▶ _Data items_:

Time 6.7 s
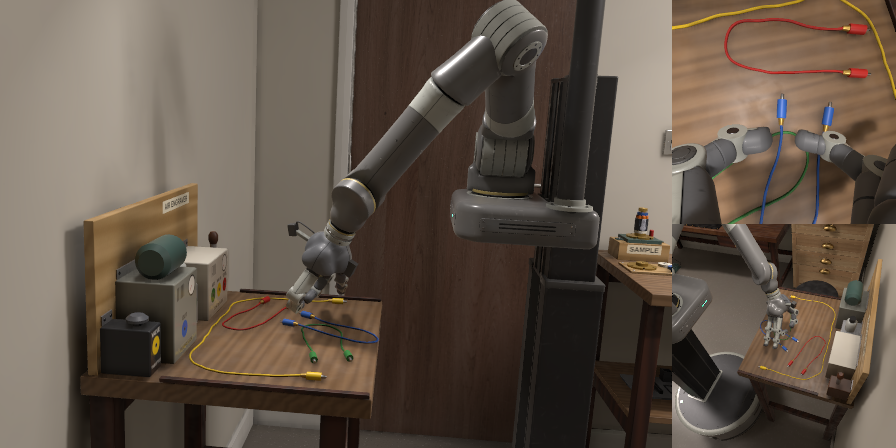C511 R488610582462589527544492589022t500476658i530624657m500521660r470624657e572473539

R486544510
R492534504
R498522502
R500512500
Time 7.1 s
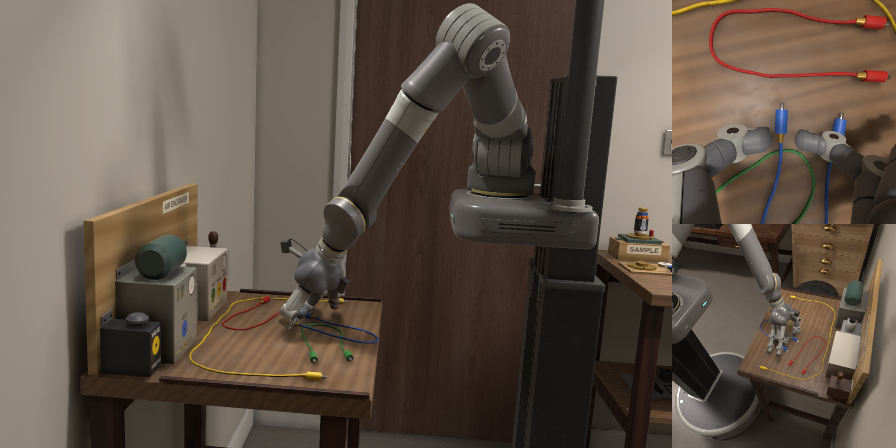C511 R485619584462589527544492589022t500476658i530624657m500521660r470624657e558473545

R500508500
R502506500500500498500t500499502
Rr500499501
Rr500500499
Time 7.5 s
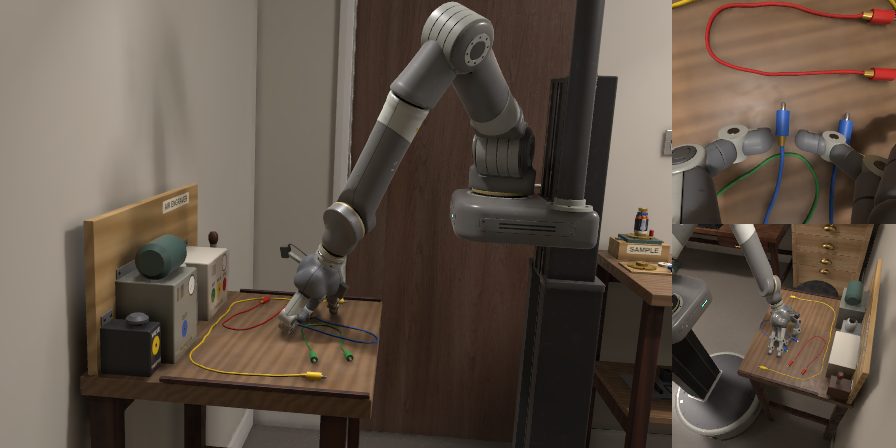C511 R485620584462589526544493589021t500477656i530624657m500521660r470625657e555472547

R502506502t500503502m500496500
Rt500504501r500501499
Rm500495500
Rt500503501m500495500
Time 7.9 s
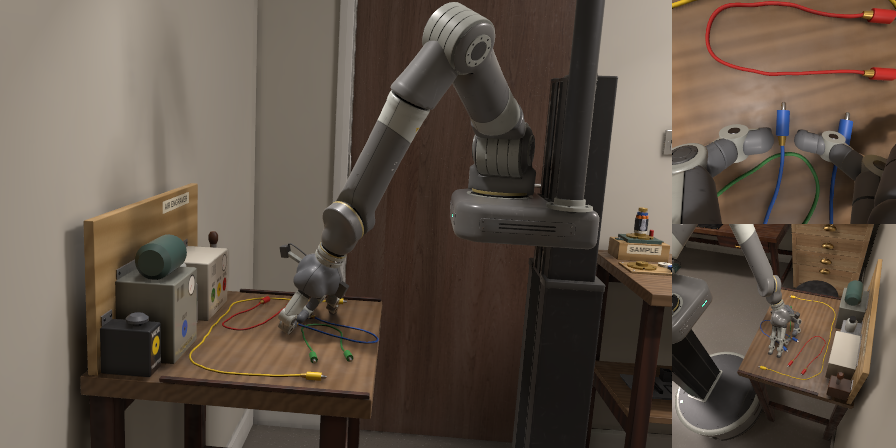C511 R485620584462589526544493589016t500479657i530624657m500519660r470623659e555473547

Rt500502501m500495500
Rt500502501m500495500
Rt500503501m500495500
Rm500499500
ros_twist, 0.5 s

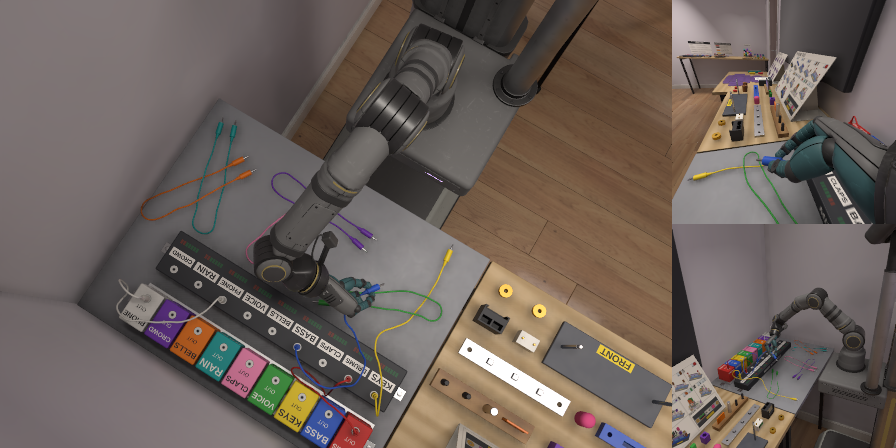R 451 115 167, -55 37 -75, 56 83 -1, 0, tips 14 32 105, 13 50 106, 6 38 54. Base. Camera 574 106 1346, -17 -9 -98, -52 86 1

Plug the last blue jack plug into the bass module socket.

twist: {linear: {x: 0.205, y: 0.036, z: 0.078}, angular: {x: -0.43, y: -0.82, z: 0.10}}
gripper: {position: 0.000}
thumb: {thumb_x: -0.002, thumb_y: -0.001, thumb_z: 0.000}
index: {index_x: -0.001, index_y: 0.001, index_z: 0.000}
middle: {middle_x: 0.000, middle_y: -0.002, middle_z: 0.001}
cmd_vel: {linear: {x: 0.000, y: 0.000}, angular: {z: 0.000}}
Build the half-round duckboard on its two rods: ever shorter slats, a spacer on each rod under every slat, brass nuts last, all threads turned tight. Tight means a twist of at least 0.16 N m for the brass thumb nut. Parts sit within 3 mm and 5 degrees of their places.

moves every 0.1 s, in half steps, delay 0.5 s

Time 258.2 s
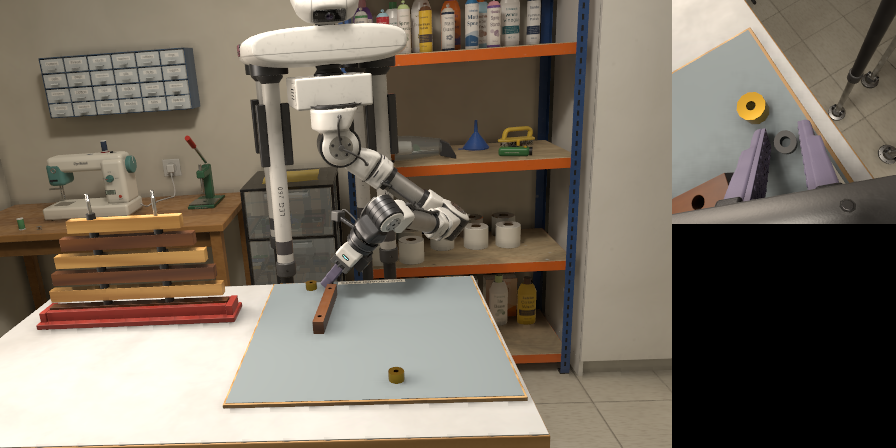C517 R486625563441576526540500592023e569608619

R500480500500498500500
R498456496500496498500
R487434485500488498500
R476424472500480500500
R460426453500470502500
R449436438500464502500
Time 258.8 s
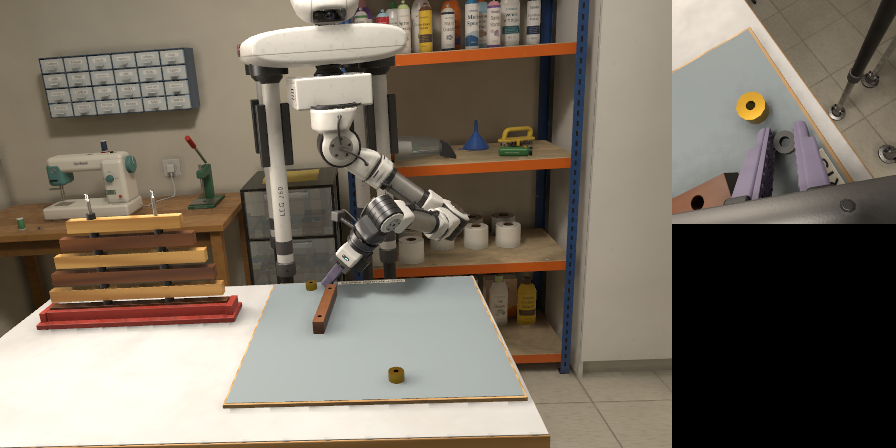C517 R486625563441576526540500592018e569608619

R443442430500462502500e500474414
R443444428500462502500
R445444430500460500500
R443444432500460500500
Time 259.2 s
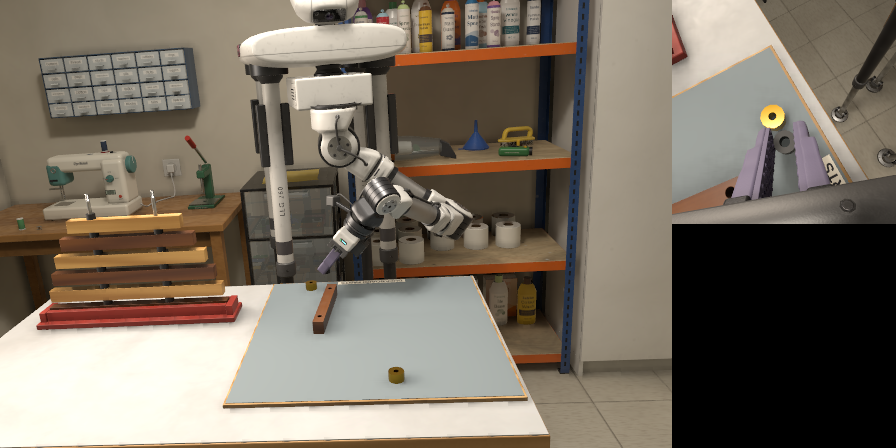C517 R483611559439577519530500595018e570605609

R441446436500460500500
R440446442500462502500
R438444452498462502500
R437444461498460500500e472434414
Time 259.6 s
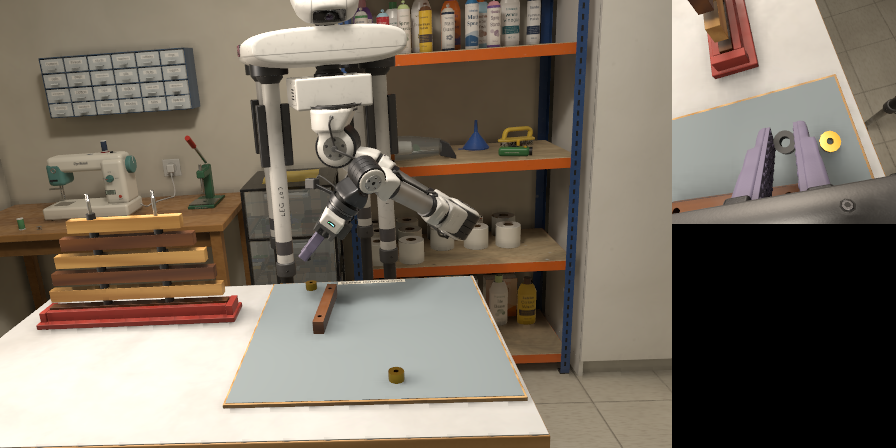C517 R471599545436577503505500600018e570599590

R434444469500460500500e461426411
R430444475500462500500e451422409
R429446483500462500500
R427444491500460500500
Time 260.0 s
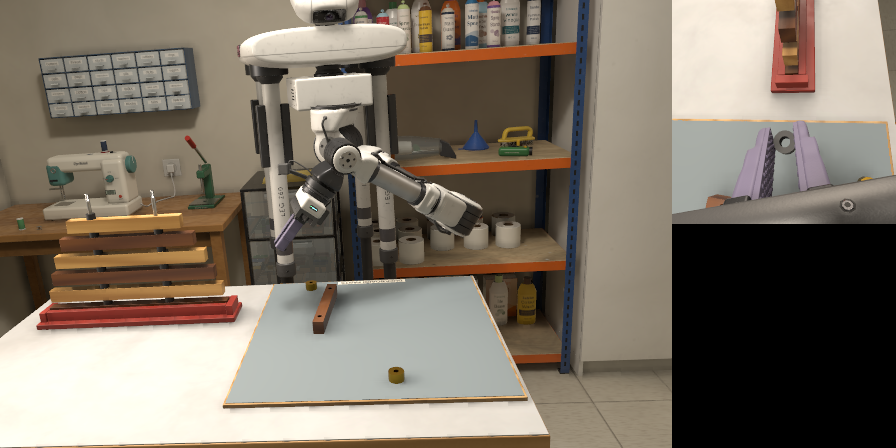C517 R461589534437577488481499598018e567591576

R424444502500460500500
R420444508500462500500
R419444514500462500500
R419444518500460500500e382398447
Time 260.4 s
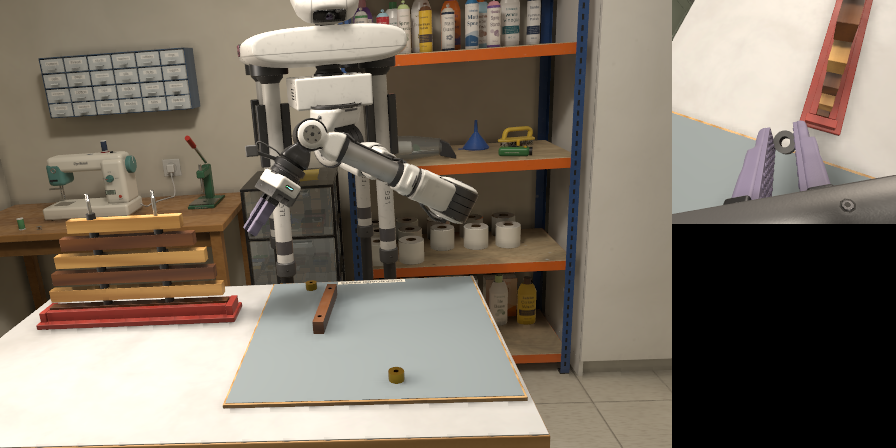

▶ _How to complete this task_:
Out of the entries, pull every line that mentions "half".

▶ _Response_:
Build the half-round duckboard on its two rods: ever shorter slats, a spacer on each rod under every slat, brass nuts last, all threads turned tight. Tight means a twist of at least 0.16 N m for the brass thumb nut. Parts sit within 3 mm and 5 degrees of their places.
moves every 0.1 s, in half steps, delay 0.5 s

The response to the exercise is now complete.